The Fourth District distinguished the FSC’s Rojas decision, because it involved a specific written financial liability agreement with unmistakably contractual language, and nothing comparable existed in this case. Bottom line, there was no express written contract, no contract waiver; and the damages pled fall outside the limited tort waiver, necessitating affirmance.

OPEN AND OBVIOUS CONDITIONS MAY DEFEAT THE DUTY TO WARN, BUT DO NOT AUTOMATICALLY WIPE OUT THE SEPARATE DUTY TO MAINTAIN PREMISES IN A REASONABLY SAFE CONDITION

McWhorter v. Event Services America, Inc., 51 Fla. L. Weekly D104 (Fla. 2d DCA Jan. 14, 2026):

As she left a Tampa Bay Rays game in July 2021, the plaintiff walked through the entrance rotunda at Tropicana Field and tripped over a metal battery case, about the size of a shoebox that had been left in the walkway by a security guard employed by Event Services. The sequence was captured on video.

The court described the rotunda as well lit, with a green floor painted like a miniature baseball diamond, and only a few people in view in the recording. The guard carried the case, set it down on the floor, walked a few feet to pick up what looked like trash, and then turned away, leaving the case there. A group of four people crossed that same area without tripping, but the plaintiff, walking a few feet behind them, caught her toe on the case and went down in a forward tumbling fall. Seconds later, another employee picked up the case and moved it, and the guard came back while she was still on the ground. In her deposition, the plaintiff testified she never saw what she tripped over, admitted the case was not concealed, and said she had been looking to her right before she fell; she also testified the guard apologized for leaving it on the floor.

The trial court entered summary judgment for the defendant, largely based on an open and obvious theory: no duty to warn, and no dangerous condition.

The court affirmed in part and reversed in part, agreeing that the condition was open and obvious, entitling the defendant to summary judgment on the duty to warn.

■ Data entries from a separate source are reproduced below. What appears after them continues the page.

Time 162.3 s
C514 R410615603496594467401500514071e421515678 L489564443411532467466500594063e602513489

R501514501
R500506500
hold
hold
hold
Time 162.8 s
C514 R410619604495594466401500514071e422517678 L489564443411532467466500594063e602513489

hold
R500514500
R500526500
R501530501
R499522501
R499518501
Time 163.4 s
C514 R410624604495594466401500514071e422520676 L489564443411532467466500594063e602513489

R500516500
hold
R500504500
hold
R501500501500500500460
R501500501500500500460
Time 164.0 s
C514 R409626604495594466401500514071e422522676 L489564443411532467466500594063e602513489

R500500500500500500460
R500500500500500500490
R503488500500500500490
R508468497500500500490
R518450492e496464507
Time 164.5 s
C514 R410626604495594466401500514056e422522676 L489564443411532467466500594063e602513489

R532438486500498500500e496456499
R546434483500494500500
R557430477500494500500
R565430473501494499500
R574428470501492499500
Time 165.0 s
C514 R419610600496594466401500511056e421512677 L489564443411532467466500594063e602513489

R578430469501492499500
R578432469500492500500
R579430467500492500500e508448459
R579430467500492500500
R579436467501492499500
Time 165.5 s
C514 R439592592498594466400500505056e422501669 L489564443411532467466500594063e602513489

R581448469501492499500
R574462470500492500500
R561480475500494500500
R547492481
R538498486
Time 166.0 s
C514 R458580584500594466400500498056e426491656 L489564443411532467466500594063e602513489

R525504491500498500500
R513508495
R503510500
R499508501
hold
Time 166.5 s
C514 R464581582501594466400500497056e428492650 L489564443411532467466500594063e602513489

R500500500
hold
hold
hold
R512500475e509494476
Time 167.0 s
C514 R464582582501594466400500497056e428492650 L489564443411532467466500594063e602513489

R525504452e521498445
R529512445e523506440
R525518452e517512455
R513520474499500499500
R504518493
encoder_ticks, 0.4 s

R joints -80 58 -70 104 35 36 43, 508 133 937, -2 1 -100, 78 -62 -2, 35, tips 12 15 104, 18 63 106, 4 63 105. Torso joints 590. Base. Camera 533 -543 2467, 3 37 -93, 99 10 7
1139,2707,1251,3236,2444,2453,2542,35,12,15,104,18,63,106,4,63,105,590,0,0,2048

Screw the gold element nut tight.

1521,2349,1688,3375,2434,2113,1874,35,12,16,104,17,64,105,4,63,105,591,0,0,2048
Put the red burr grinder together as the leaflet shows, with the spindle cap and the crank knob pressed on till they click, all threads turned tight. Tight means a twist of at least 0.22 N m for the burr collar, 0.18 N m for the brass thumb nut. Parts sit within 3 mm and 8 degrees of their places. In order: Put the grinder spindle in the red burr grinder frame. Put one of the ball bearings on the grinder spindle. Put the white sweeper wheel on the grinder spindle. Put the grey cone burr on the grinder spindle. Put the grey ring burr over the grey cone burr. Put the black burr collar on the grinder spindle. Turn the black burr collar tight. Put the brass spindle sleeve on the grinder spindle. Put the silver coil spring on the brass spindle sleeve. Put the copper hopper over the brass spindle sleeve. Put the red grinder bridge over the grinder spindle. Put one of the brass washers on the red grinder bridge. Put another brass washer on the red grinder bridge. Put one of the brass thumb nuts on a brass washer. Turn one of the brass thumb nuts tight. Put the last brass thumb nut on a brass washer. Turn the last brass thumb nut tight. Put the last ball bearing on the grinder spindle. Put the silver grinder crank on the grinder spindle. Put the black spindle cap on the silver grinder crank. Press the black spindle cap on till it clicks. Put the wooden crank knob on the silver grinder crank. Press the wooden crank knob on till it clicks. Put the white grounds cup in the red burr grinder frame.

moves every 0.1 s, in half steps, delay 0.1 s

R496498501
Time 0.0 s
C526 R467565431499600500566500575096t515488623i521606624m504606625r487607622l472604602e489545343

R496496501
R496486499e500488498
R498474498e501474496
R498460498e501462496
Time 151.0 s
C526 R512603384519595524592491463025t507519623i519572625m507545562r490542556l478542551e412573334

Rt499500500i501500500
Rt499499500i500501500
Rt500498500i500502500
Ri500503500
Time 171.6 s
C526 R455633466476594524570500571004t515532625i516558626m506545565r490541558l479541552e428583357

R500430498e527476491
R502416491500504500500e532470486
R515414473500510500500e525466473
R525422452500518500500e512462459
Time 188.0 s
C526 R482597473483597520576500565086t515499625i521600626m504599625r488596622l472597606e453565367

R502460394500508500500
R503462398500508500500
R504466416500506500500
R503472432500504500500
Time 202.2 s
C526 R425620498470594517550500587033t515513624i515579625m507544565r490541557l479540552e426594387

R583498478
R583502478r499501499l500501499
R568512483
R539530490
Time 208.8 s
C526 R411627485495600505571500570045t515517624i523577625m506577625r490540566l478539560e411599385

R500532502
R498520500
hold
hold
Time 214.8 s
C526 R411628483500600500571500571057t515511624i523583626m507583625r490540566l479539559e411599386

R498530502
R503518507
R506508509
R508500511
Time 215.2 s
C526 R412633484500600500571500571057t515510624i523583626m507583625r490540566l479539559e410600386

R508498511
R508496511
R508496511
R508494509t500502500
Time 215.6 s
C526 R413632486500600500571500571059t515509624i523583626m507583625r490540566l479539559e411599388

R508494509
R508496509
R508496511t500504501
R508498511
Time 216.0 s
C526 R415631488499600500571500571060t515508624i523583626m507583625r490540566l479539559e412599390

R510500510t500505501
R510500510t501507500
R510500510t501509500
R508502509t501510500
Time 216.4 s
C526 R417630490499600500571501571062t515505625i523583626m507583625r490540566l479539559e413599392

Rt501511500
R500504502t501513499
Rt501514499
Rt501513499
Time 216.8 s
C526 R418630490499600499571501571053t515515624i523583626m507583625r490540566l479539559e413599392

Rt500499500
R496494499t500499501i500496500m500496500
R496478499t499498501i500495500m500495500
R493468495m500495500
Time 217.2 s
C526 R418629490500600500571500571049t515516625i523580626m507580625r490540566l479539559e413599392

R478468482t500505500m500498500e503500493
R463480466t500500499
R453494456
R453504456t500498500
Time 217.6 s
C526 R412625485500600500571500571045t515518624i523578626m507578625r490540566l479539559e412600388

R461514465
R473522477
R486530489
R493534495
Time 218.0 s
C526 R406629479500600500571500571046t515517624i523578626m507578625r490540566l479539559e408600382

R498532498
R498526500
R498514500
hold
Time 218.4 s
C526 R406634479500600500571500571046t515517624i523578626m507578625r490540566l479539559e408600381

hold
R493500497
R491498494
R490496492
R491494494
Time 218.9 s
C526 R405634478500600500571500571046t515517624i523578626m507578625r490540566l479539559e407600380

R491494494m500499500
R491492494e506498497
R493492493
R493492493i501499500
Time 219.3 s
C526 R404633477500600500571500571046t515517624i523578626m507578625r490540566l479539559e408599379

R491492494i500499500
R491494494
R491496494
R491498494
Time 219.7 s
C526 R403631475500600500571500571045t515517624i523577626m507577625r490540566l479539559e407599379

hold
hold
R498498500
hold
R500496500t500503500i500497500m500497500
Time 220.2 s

However, it reversed the summary judgment on the separate duty to maintain the premises in a reasonably safe condition.

The court reminded us of the familiar premises liability dichotomy: even when a hazard is open and obvious, that may discharge the duty to warn, but it does not automatically discharge the duty to maintain if the landowner or person or entity in control of the premises, should anticipate harm could occur anyway.

Here, an employee left a substantial object in a stadium rotunda where crowds ordinarily move through, and the plaintiff tripped less than a minute after it was placed. On those facts, the court concluded that a reasonable jury could find it was foreseeable that a patron would still trip over it, despite the obviousness, and thus there was a triable issue on whether Event Services breached its duty to maintain the area in a reasonably safe condition.